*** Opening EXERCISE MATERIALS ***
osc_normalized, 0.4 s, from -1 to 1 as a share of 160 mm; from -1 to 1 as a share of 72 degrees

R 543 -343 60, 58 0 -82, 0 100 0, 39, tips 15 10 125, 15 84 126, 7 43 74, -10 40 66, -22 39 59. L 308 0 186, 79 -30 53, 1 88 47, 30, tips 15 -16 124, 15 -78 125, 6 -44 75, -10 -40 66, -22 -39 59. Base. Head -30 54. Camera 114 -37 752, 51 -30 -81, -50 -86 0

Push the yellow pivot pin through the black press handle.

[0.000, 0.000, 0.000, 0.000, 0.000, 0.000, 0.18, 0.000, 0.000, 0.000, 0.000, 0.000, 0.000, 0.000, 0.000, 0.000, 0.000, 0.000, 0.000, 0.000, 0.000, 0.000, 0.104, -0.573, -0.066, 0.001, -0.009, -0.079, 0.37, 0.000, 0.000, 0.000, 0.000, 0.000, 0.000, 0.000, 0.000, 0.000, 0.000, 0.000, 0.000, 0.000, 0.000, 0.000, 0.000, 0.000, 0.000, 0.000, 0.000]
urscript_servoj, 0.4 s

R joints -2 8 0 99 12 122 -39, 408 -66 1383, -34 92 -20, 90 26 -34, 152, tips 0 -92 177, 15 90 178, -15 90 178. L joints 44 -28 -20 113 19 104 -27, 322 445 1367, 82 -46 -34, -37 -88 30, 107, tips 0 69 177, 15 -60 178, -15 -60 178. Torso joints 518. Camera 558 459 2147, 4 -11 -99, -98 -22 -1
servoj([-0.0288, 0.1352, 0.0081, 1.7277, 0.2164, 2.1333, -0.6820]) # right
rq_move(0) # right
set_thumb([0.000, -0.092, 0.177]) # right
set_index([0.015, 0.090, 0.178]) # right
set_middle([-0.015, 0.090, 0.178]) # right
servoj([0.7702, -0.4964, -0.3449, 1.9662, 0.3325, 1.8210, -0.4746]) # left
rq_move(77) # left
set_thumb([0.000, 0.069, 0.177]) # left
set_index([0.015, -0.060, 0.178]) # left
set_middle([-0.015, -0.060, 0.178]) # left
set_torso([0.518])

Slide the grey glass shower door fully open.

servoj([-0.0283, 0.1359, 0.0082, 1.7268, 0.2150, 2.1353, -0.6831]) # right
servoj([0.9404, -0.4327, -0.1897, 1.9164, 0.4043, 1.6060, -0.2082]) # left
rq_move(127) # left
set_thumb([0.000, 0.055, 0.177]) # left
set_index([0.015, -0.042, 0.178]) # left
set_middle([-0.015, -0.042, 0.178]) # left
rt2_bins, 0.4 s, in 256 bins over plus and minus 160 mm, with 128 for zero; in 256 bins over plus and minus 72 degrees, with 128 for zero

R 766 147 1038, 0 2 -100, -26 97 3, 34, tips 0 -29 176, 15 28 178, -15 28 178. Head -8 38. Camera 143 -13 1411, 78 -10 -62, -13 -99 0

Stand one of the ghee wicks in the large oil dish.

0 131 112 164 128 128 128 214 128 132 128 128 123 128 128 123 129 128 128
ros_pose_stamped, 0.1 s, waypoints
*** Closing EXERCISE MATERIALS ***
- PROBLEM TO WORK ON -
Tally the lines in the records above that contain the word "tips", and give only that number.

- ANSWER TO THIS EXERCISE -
3